L’Écolière, par Hégésippe Moreau

Jules Bastien-Lepage - Petite fille allant à l'école
Jules Bastien-Lepage – Petite fille allant à l’école (1882) – Aberdeen Art Gallery & Museums, sur Art UK

Hégésippe Moreau (Pierre-Jacques Roulliot) est un écrivain, poète et journaliste français. Né le 8 avril 1810 à Paris, il exerça plusieurs métiers, dont correcteur d’imprimerie, et se lança dans le journalisme et la poésie. Comme ses deux parents, il fut fauché par la tuberculose, et il mourut à Paris le 20 décembre 1838. Il reste un poète méconnu, mort trop jeune.
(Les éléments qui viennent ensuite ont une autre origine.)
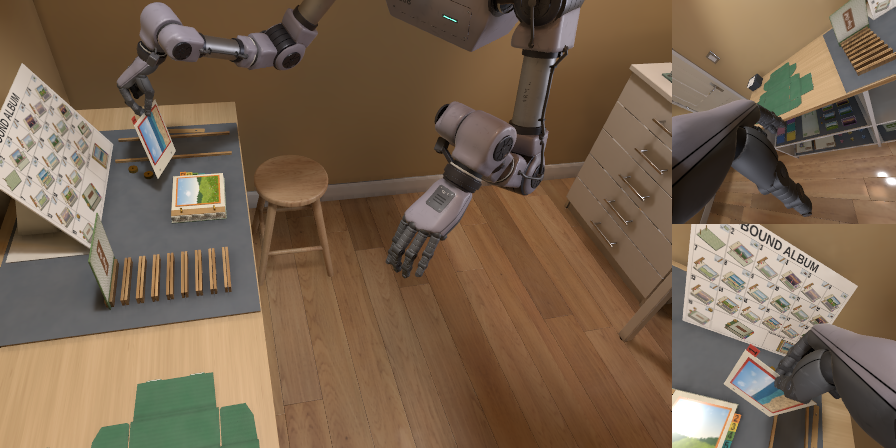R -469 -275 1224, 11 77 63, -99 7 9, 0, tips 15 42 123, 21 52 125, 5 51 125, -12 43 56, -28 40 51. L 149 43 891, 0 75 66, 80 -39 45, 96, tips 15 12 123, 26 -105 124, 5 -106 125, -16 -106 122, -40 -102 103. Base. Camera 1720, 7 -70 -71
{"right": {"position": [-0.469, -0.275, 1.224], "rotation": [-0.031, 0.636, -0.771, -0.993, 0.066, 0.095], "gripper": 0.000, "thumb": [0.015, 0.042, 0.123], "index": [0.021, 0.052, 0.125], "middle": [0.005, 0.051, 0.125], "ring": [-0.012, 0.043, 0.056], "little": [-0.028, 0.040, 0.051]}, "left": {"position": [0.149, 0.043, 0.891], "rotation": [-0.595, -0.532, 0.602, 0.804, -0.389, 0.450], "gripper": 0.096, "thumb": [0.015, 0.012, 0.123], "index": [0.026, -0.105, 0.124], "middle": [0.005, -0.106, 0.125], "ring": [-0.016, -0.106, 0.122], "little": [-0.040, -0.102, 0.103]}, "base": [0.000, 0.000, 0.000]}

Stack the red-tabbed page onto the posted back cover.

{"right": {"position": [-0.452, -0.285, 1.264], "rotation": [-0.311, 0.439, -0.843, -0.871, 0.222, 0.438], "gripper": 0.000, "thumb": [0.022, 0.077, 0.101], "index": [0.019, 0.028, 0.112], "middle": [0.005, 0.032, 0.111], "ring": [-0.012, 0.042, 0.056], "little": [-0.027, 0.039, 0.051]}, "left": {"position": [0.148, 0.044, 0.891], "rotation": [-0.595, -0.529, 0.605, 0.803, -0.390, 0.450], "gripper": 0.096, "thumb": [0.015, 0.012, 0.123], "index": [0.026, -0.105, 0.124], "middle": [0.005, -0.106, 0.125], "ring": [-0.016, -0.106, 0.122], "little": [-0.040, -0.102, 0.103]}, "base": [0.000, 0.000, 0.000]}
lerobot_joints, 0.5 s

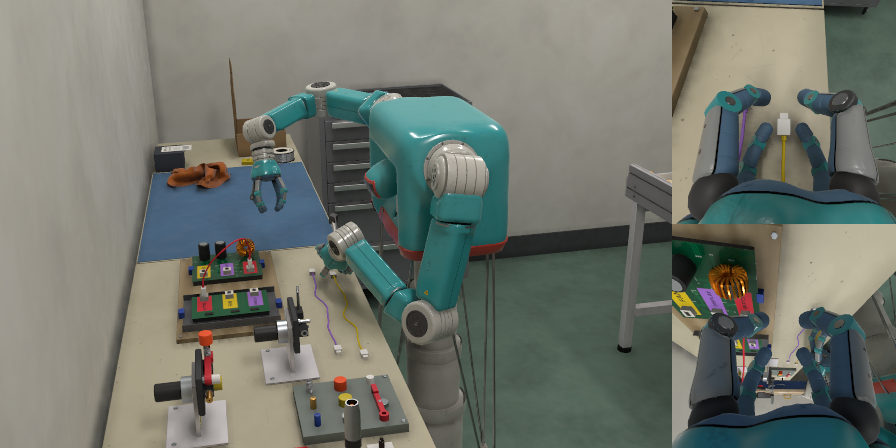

Dans ce poème, le maître tente de discipliner une jeune fille rétive aux études. Elle préfère user de séduction, par des sourires, un bras dénudé et des baisers, plutôt que de s’appliquer. Ici Lhomond est un pédagogue français du 18e siècle, auteur du célèbre manuel pour latinistes De viris illustribus urbis Romæ.

L’ÉCOLIÈRE

Approchez, aimable écolière,
Vous qui fûtes maîtresse un jour ;
Approchez, et, moins familière
Avec Lhomond qu’avec l’amour,
Instruisez-vous : chacun son tour.
Mais, par un doux air de folie,
Grand Dieu ! comme elle est embellie.
Finissez, Rose, finissez :
Est-ce l’instant d’être jolie ?
Finissez, Rose, finissez,
Je suis le maître, obéissez.

Quoi ! vous épelez, incertaine,
Même un chapitre de roman ;
Attendez-vous la soixantaine
Pour savoir lire couramment
Les petits vers de votre amant ?
Mais que demande ce sourire ?
Pourquoi ce bras nu qui m’attire ?
Finissez, Rose, finissez :
Est-ce dans mes yeux qu’il faut lire ?
Finissez, Rose, finissez.
Je suis le maître, obéissez.

La grammaire vous effarouche
Et j’entends rire à mon côté
Lorsque les S dans votre bouche
Usurpent la place des T :
Quel soufflet pour ma vanité !
Mais cette bouche que j’accuse
Veut se défendre par la ruse.
Finissez, Rose, finissez :
Un baiser n’est pas une excuse,
Finissez, Rose, finissez :
Je suis le maître, obéissez.

Hélas ! elle est encor maîtresse ;
Le livre échappe de sa main :
Il tombe et s’effeuille… Ah ! traîtresse,
Vous le foulez avec dédain !
Vous triomphez, mais c’est en vain.
Ne pas céder est mon système :
Passons au chapitre deuxième.
Vite, vite, recommencez,
(Dût la leçon finir de même !)
Vite, vite, recommencez :
Je suis le maître, obéissez.

Source du poème : Œuvres de Hégésippe Moreau, Paris : Garnier frères, libraires-éditeurs (1864). L’ouvrage est numérisé sur Internet Archive. Le poème est page 124. Une transcription hypertexte du poème (avec des erreurs de ponctuation et un mauvais découpage en paragraphes) a été donnée sur Wikisource.